Although cervical dysplasia is a major cause of morbidity in women
worldwide, few published studies have assessed the risk factors for its
development. American Indian women are at high risk for development of
both cervical dysplasia and cervical cancer, yet published data are scant
that identify the risk factors for the development of cervical lesions in
this minority group.
To assess the risk factors for the development of moderate dysplasia,
severe dysplasia, and carcinoma in situ in New Mexico's American Indian
women, we propose to conduct a case-control study at several Indian Health
Service-affiliated outpatient clinics. The study design incorporates an
integrated approach to investigate the relationship of numerous exposures
in the development of high-grade dysplastic cervical lesions. Data will
be obtained from study participants through extensive interviews, physical
and colposcopic examinations, microbiologic studies, serologic studies of
antibodies to sexually transmitted disease agents, and laboratory studies
of cervical cytologic and histologic specimens.

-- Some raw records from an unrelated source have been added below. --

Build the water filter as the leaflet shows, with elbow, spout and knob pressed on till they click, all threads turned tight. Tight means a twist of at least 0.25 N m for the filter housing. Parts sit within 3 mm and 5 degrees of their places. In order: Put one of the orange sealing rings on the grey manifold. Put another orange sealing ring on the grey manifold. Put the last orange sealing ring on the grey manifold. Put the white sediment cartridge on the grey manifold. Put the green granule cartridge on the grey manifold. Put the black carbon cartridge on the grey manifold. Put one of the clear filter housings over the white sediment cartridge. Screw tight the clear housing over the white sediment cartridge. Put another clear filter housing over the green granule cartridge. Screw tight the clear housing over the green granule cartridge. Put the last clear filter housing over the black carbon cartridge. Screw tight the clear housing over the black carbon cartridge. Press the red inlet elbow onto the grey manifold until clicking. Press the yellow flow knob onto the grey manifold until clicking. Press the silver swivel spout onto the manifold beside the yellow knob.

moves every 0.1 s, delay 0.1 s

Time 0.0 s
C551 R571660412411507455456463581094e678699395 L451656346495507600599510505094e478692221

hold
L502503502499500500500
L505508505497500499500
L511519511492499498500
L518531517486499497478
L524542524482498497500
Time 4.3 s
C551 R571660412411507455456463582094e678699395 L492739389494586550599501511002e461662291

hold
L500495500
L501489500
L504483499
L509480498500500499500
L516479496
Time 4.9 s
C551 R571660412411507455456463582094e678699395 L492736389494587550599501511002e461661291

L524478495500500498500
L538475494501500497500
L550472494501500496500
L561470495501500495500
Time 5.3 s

Interviews will be
specifically directed to assess the associations of sexual behavior, past
sexually transmitted diseases, contraceptive techniques, hygienic
practices, cigarette smoking, and micronutrient consumption in the
development of cervical dysplasia. Laboratory studies will be primarily
directed to assessment of effects of current and past sexually transmitted
infections, plasma micronutrients, and presence of specific HLA alleles in
the development of cervical dysplasia.
This research will identify risk factors for development of high-grade
cervical dysplasia among American Indian women in New Mexico. This
research will also allow comparison of prevalence and patterns of risk
factors for cervical dysplasia in American Indian women with data obtained
from a similar, recently completed study in New Mexico Hispanic and non-
Hispanic white women. Thus, from an etiologic perspective, the
investigation will allow evaluation of heterogeneity of risk factors for
cervical dysplasia among culturally-diverse populations in the same
geographic region. From a public health perspective, this research should
lead to prevention strategies that will ultimately decrease the rates of
cervical dysplasia and cervical cancer, particularly among the high-risk
American Indian women of the Southwest.